The first chapter of my forthcoming book, Slouch, traces the complex genealogical beginnings of the posture sciences and seeks to explain why erect human posture became something that comparative anatomists, physicians, and physical anthropologists studied with great concern and zeal. The chapter opens in 1891 with the discovery of Pithecanthropus erectus (later redesignated Homo erectus), or “Java Man,” seen by many as the “missing link” between human beings and apes. Research into the origins of bipedalism flourished in the Anglo-American world, taken up by men such as surgeon-anthropologist Sir Arthur Keith and Earnest Hooton.
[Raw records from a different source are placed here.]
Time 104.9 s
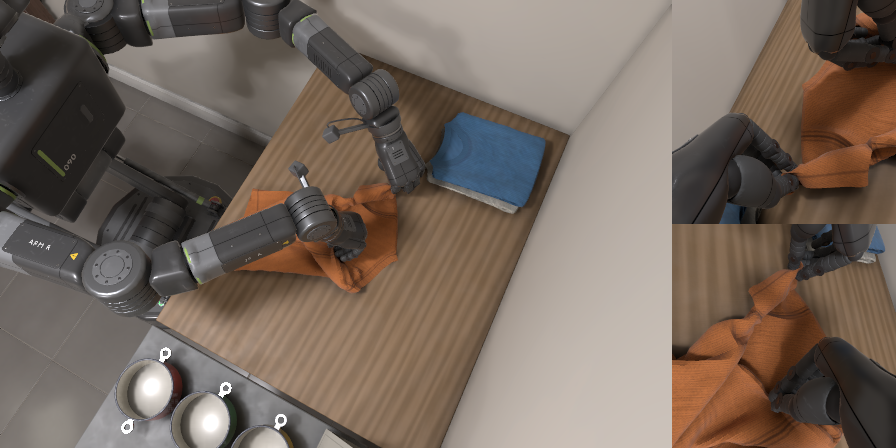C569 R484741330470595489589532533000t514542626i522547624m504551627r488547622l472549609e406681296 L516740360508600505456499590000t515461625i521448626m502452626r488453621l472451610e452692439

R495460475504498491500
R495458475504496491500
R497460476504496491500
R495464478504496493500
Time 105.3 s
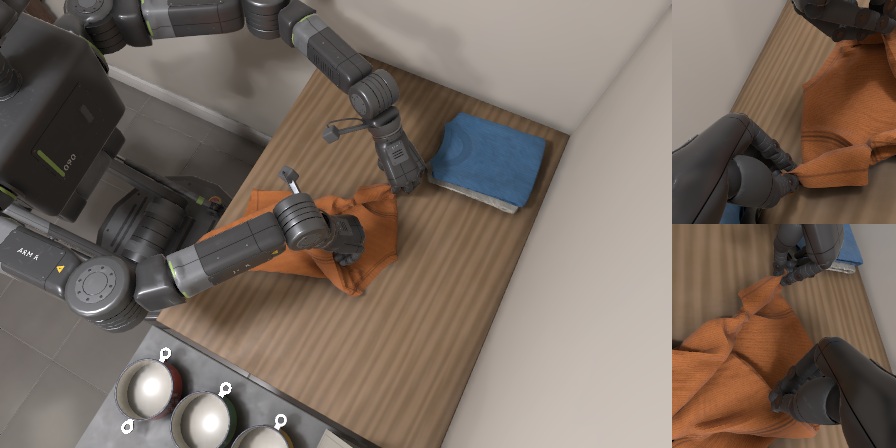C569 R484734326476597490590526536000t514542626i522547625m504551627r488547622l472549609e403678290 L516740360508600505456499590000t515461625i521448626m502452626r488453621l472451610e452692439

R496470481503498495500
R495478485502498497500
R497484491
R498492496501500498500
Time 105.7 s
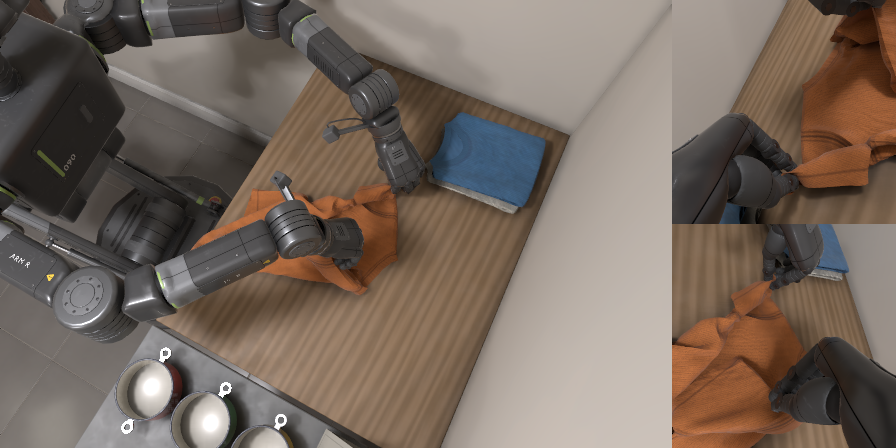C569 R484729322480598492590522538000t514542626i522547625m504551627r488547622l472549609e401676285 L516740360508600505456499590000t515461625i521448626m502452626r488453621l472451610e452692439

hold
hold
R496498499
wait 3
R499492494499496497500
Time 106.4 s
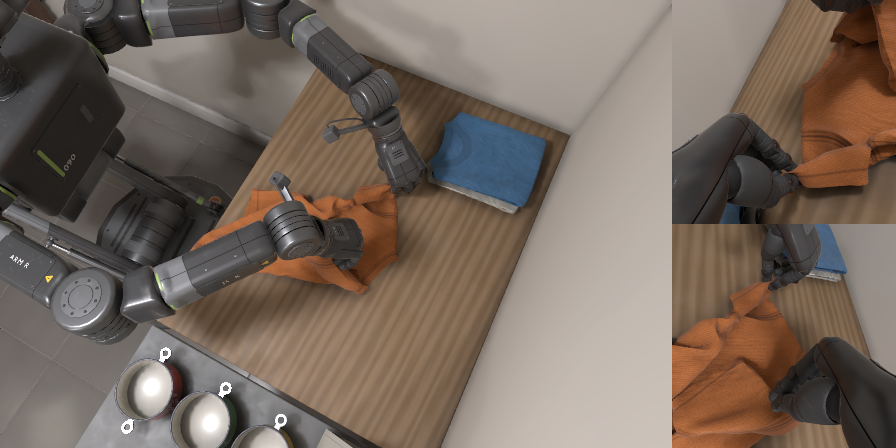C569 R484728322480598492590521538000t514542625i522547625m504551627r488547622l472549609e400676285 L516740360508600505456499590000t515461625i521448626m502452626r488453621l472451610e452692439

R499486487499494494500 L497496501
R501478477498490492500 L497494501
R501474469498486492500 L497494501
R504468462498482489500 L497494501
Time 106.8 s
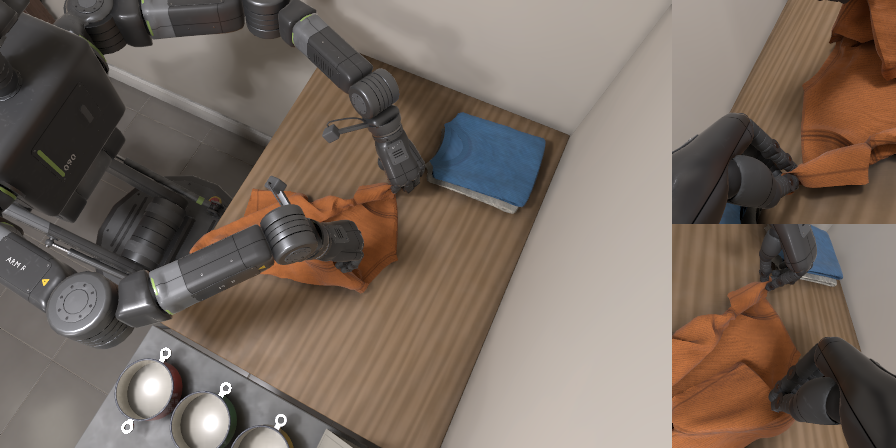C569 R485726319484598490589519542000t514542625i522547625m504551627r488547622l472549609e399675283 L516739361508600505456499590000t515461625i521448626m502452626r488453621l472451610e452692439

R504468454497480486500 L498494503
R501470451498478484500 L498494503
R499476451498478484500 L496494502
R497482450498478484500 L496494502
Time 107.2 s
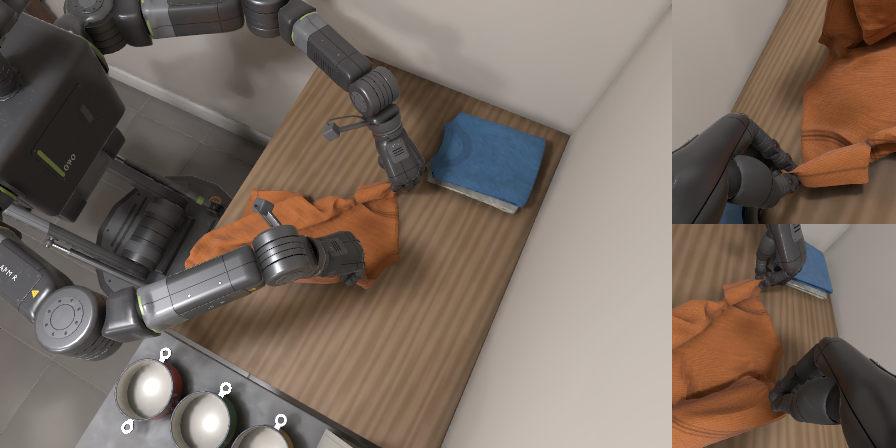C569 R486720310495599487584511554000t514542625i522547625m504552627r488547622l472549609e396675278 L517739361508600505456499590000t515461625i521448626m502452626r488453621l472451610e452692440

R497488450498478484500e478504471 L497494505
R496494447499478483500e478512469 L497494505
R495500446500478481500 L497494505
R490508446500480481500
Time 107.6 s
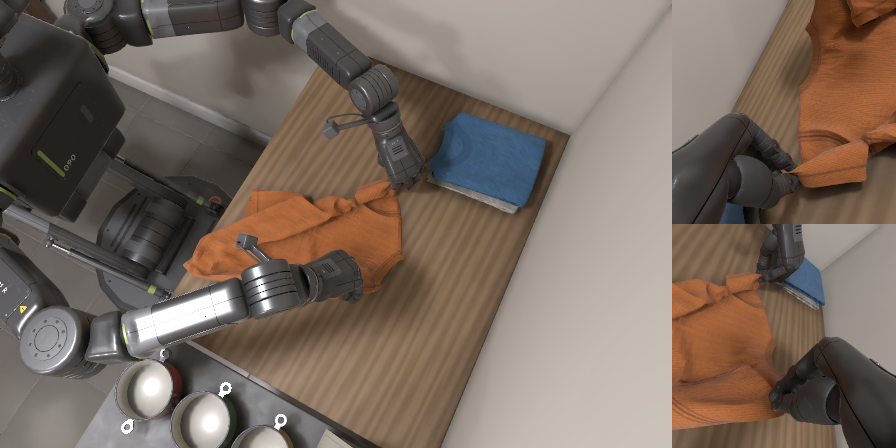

They and many of their colleagues argued that human beings were maladapted to the modern world for bipedalism appeared to cause significant respiratory illness, abdominal disorders, and foot weakness, conditions unobserved among non-human animals. 
 
This cross-disciplinary interest in human evolution and physiology, along with social and cultural concerns about immigration, racial fitness, Empire, eugenics, and industrial efficiency, made the posture sciences possible. Moreover, the evolutionary sciences provided a convincing “outbreak” narrative for the poor posture epidemic, persuading many white middle-class professionals to engage in an anti-slouching crusade. Though the cause of the slouching epidemic resided in the deep past, it nevertheless persisted as a condition from which theoretically every human being could suffer.